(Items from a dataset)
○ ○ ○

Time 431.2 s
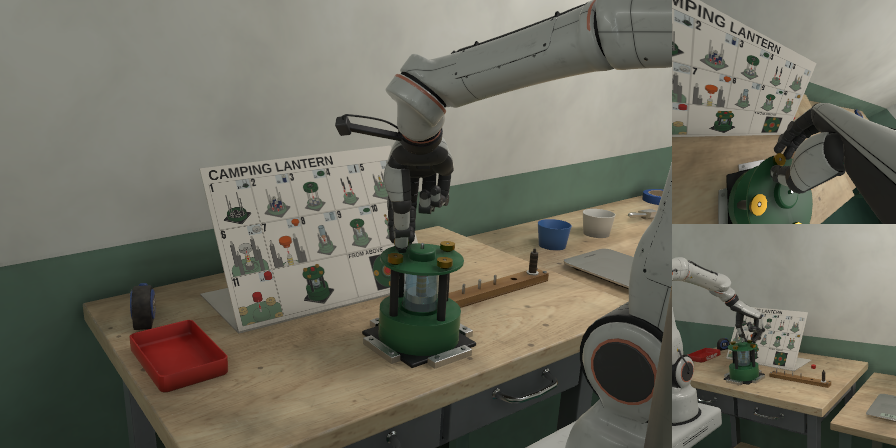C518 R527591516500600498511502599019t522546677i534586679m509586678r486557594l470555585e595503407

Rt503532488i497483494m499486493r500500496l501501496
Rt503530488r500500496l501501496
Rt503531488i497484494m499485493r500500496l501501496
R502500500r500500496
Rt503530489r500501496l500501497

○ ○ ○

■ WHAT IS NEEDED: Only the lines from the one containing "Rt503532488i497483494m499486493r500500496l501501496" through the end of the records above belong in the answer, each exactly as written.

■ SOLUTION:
Rt503532488i497483494m499486493r500500496l501501496
Rt503530488r500500496l501501496
Rt503531488i497484494m499485493r500500496l501501496
R502500500r500500496
Rt503530489r500501496l500501497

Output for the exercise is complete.